With the Levi’s brake released, we made our way along the St. John’s river. I recalled when I used to sail in these waters with an old friend John Bush. We were the two new kids at San Jose Catholic and both got picked on and teased accordingly. He was pretty wealthy as his dad owned the Toyota dealership and he was somewhat socially awkward. As outcasts we became friends and would sail the St. John’s in his Sunfish sailboat and later a Hobie Cat. My youth is Jacksonville was a troubled one. I had a violent streak and got into a lot of fights. I was also becoming aware of the difference in class status as I would go to fellow classmates parties. The city itself never realized the potential our family dreamed of when we moved here in 1977. “The Bold New City of the South” was the motto to lure new professionals to the area, but visiting some 37 years later not much has changed. There are empty store fronts and once promising structures have fallen into disrepair.

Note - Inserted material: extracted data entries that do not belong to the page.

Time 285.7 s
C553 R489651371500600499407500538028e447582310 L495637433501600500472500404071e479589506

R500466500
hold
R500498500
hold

Each landmark we floated by triggered a memory. Passing the Gator Bowl, I remembered seeing the Jacksonville Tea Men play and dreaming of being a soccer star. I also recalled the time the city was courting the Baltimore Colts and my mom brought us to the stadium for “Colt Fever.” We rolled by the Jacksonville Landing, a horseshoe shaped mall with a large public performance area where I played a great show with my band Ant Farm. We passed the Riverwalk, a now dilapidated boardwalk with many closed businesses where I was hassled by a cop for playing my guitar late one night. The cop said I wasn’t allowed to play. I told him there was no one around for miles and I wasn’t busking. He said he would arrest me if I didn’t pack up. I packed up alright and moved away to Tampa shortly after in October of 1990. I often wonder what my musical career path would be like if my family remained in Northern New Jersey. Would I have made it big by playing the clubs of NYC? There are no control groups in life, we simply make the best of what we have or make a change. When that cop harassed me I knew it was time for a change.

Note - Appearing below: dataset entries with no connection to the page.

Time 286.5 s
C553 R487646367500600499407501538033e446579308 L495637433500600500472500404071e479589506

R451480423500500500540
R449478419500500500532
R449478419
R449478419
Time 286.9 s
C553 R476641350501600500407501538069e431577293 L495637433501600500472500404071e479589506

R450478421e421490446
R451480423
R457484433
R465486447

We covered a great deal of the river in John’s beautifully restored boat but the rains started to roll towards us. We took cover along a pillar of the Acosta Bridge and lashed the boat. We watched the torrential rain move along the river and I reflected on the melancholy tone of the city where I spent 13 formative years. I had some sad times here, but I also had some great ones. Hanging  out with my brother on this boat trip added to the great pile.

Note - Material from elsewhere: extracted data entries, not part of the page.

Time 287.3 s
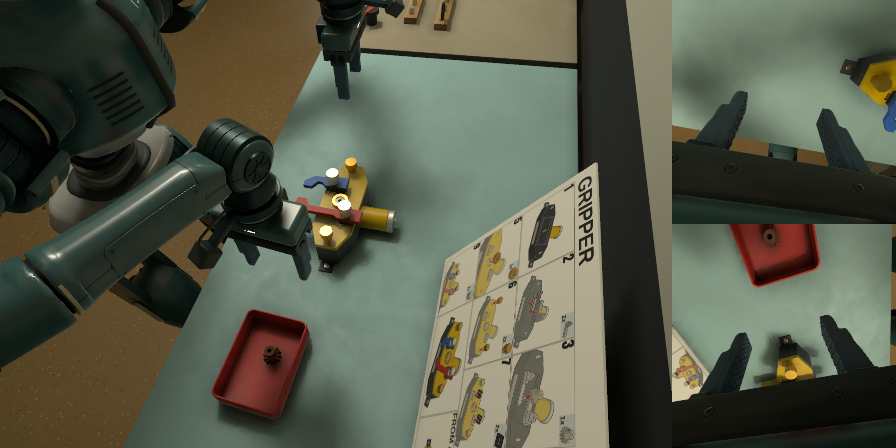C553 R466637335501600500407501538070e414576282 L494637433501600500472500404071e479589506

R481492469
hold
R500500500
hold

The rain quickly let up and we turned for home. We got the boat up on the trailer without much ado and returned to John’s house to get cleaned up for dinner. We gathered the family and went to a great seafood place called Trent’s and everything was plentiful, delicious, and cheap. I had a huge plate of lobster and crab legs and washed it down with loads of light beer. We talked about our journey with the pants clogging the engine and the rain, and everybody had a great laugh. The meal was a fitting end to a full day.